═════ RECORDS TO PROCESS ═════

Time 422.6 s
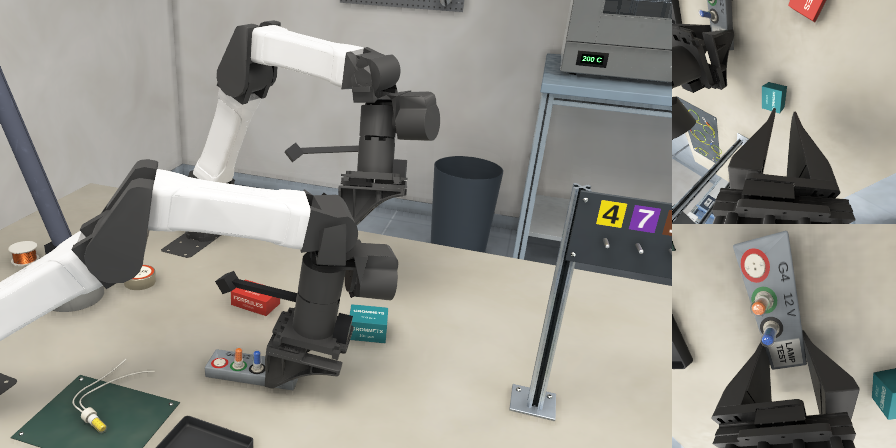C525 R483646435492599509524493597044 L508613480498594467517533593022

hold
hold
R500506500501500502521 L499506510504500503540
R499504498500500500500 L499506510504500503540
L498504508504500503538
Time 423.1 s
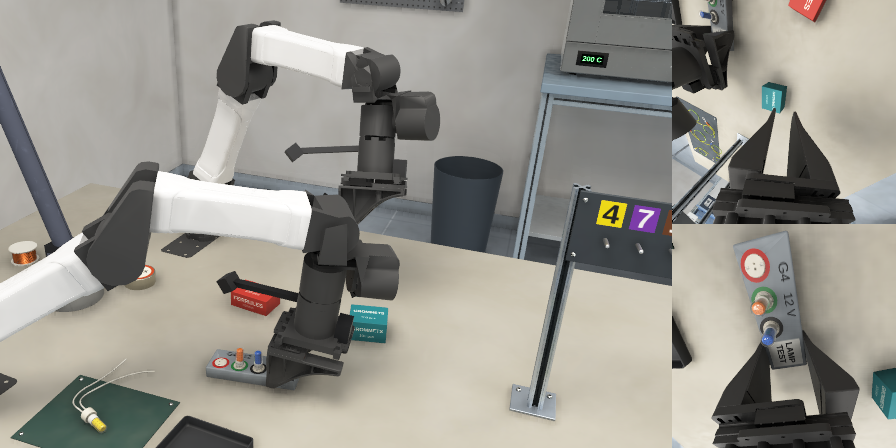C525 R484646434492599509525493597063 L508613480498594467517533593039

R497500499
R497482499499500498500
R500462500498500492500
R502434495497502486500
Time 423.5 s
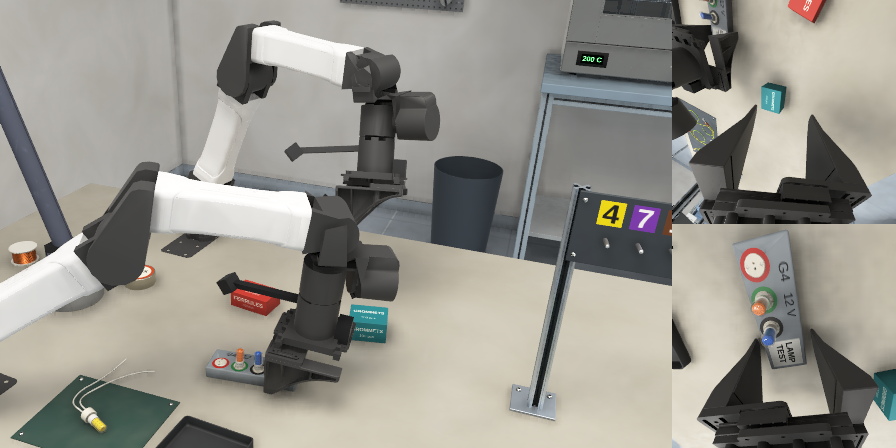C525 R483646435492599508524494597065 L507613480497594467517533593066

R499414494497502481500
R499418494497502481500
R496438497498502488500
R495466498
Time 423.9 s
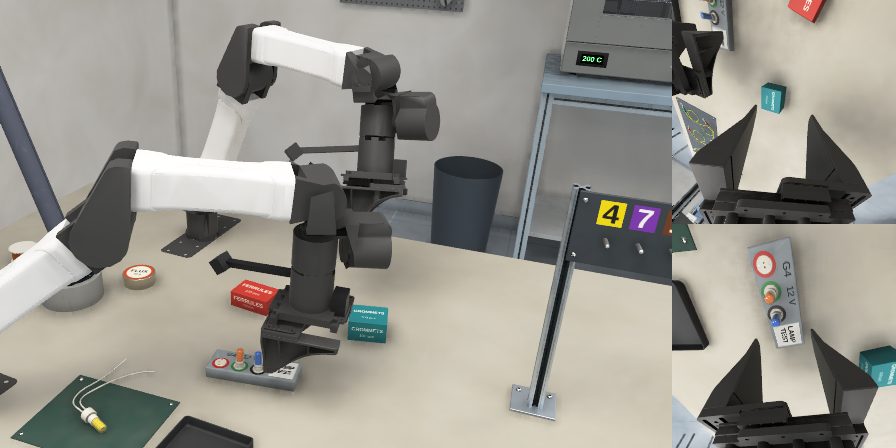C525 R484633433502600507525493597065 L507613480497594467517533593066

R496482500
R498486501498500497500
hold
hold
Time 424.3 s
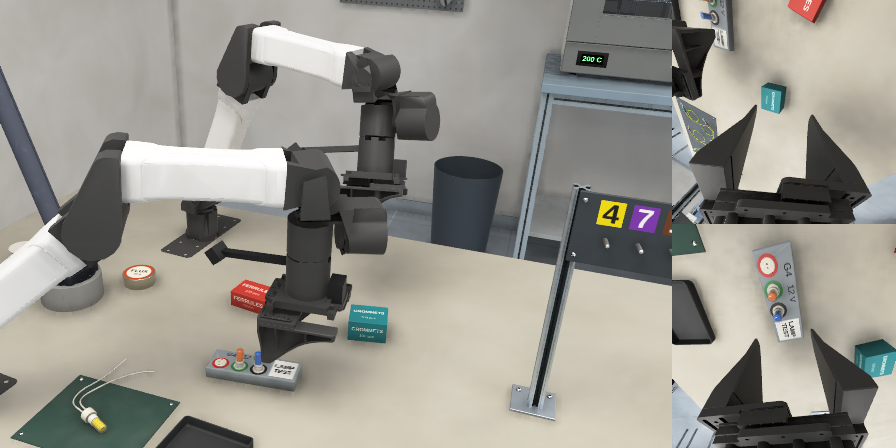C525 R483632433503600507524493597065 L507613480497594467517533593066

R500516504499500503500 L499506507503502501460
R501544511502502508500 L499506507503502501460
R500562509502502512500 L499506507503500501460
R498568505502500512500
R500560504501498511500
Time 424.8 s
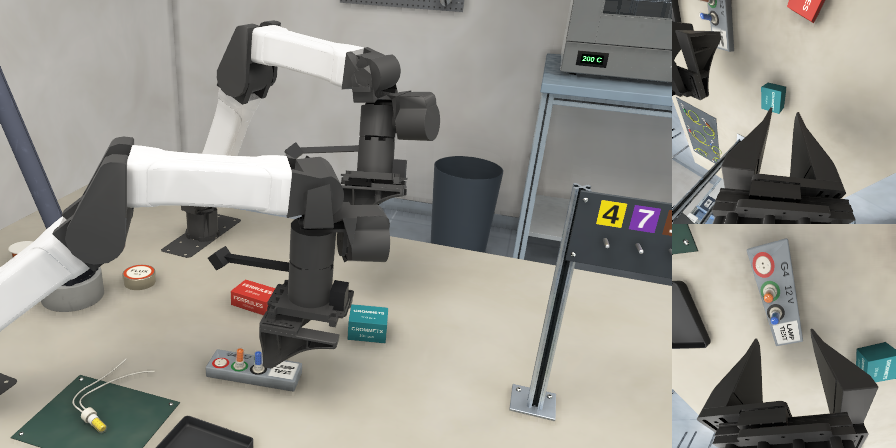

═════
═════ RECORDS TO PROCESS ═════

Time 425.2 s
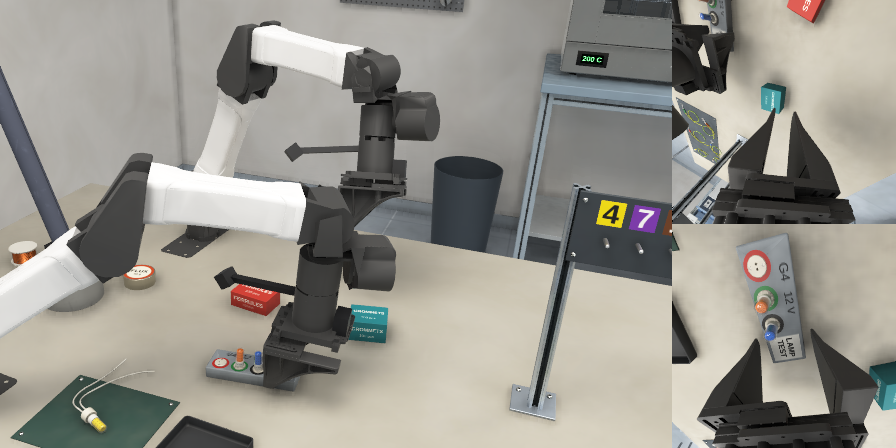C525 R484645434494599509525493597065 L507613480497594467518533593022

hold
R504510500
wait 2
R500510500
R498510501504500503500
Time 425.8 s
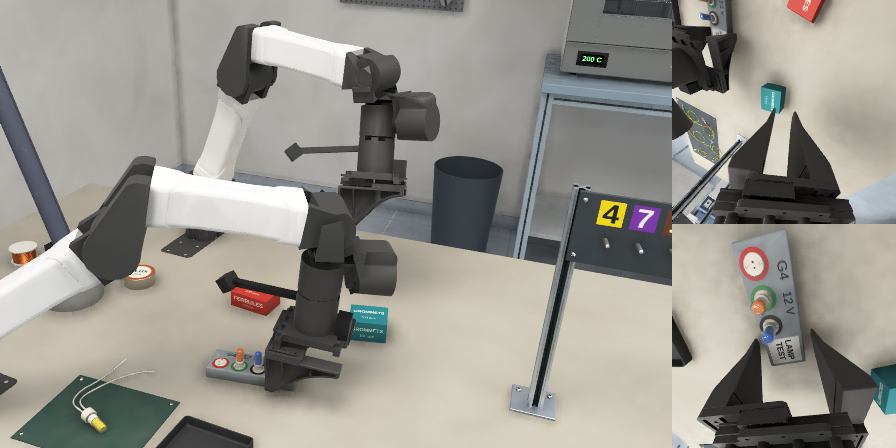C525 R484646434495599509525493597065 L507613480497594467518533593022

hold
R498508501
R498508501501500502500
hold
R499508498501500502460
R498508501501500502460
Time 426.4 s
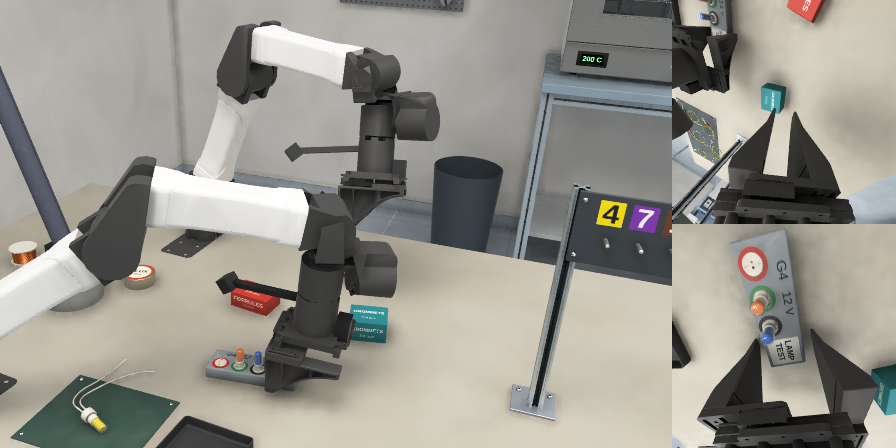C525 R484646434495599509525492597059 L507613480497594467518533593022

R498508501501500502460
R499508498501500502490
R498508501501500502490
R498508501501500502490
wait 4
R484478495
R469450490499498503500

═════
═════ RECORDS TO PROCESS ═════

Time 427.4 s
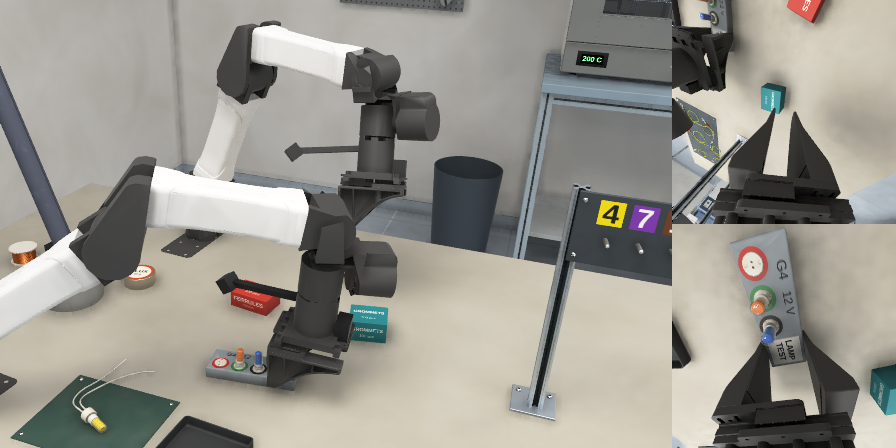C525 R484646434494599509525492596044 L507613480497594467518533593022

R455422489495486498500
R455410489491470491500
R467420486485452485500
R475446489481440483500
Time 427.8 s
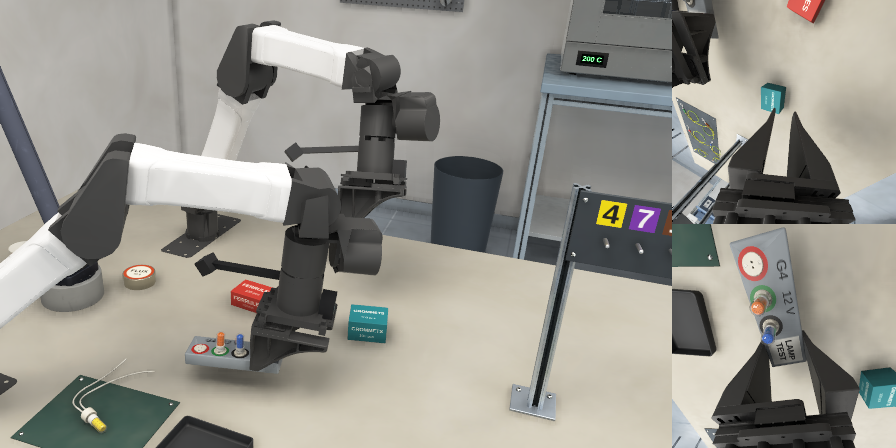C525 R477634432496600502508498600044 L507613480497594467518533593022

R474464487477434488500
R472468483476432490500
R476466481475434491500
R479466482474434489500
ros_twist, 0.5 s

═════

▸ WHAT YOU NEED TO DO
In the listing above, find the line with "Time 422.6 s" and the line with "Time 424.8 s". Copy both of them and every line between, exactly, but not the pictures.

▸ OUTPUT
Time 422.6 s
C525 R483646435492599509524493597044 L508613480498594467517533593022

hold
hold
R500506500501500502521 L499506510504500503540
R499504498500500500500 L499506510504500503540
L498504508504500503538
Time 423.1 s
C525 R484646434492599509525493597063 L508613480498594467517533593039

R497500499
R497482499499500498500
R500462500498500492500
R502434495497502486500
Time 423.5 s
C525 R483646435492599508524494597065 L507613480497594467517533593066

R499414494497502481500
R499418494497502481500
R496438497498502488500
R495466498
Time 423.9 s
C525 R484633433502600507525493597065 L507613480497594467517533593066

R496482500
R498486501498500497500
hold
hold
Time 424.3 s
C525 R483632433503600507524493597065 L507613480497594467517533593066

R500516504499500503500 L499506507503502501460
R501544511502502508500 L499506507503502501460
R500562509502502512500 L499506507503500501460
R498568505502500512500
R500560504501498511500
Time 424.8 s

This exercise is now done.